Thanksgiving is a holiday that most notably involves food — lots and lots of it. And that makes it a very important day for Campbell Soup (CPB -0.59%) because of the types of products the food maker sells.
However, there was a notable shift in the way customers bought their ingredients over the latest holiday weekend in 2023, and it could have some implications for 2024. Here’s why you should be a bit worried.
What it takes to make a meal
Campbell Soup, despite the use of “soup” in its name, has a fairly diverse product lineup. The food maker produces products under its own name, Prego, Swanson, V8, Kettle, Lance, Pace, Snider, and Pepperidge Farm, among others. So it offers soups to snacks and a lot in between. However, some of the company’s core products are vital ingredients for cooking larger meals.
For example, soup broth, condensed soup bases (like cream of mushroom), and stuffing are all used when people prepare their Thanksgiving feasts in late November. Thus, the selling period around this holiday is an important one for the food maker. The good news is that the 2023 selling period was a solid one for Campbell. Notably, the company gained share in all of the above categories, with stuffing up 0.2 percentage points, condensed soups up 1.1 percentage points, and broth up 1.2 percentage points.
But there was an even more important takeaway. Customers didn’t buy in advance, as they normally would have. They waited until the last minute, perhaps hoping to catch items on sale. Management described Thanksgiving week sales as much bigger than those on the week prior.
Does one week really matter?
On the one hand, a one-week shift doesn’t really make a big difference to Campbell or the consumer staples company’s overall results. However, it shows a shift in consumer sentiment that shouldn’t be ignored. But there’s a second trend that highlights what is going on that makes the late buying around Thanksgiving even more important to consider.
As noted, Campbell has a large collection of brands, many of which would fall into the snack category. In this space, the company has brands that would be considered premium, like Late July, and brands that would be considered value, such as Lance. Then there are a bunch that fall somewhere in between those two extremes.

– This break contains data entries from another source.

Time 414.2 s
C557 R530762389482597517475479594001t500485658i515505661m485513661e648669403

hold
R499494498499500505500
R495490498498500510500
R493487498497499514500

In the third quarter, Late July did well, with share up 2.2 percentage points. Lance did well, too, with share up 2.4 percentage points. The performance of brands in between was far less compelling, with most key brands roughly flat and Snyder losing three percentage points of share.
Essentially, there was a split. Premium was fine, but, at the same time, people were also trading down to cheaper alternatives. When you add this trend to the buying patterns around Thanksgiving, it paints a picture of increasing economic concern among many consumers. While wealthier customer segments may be fine, lower down the socioeconomic spectrum there appears to be clear concern and value-seeking behaviors.

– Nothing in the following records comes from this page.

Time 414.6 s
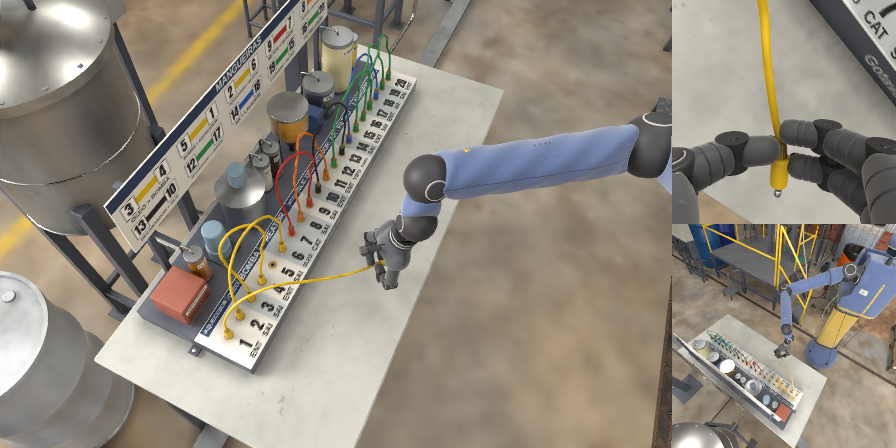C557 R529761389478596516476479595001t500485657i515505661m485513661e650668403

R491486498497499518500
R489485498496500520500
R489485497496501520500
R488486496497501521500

For Campbell, the risk is that performance over the near term will face some headwinds, given that important brands like Pepperidge Farm, Cape Cod, and Snyder are stuck in that ugly middle space. Even if premium and value brands do well, it probably won’t be enough to offset the weakness in the middle.
And the delay in buying around Thanksgiving hints that Campbell may have to be more promotional than it would like to move its products off the shelf. That hints at a potentially tough year ahead. At the very least, Campbell may have to be more strategic with its selling approach.
There’s a bigger picture for the economy
So investors may not want to get too excited about Campbell Soup. But there’s more to the story here if you step back and think about the big picture. If the selling trends that Campbell Soup is facing are broadened out, people may be more concerned about the economy than Wall Street believes, given the strong rally into the new year. If you own Campbell Soup, be prepared for a rough patch — and even if you don’t, you might still want to prepare for a rough patch.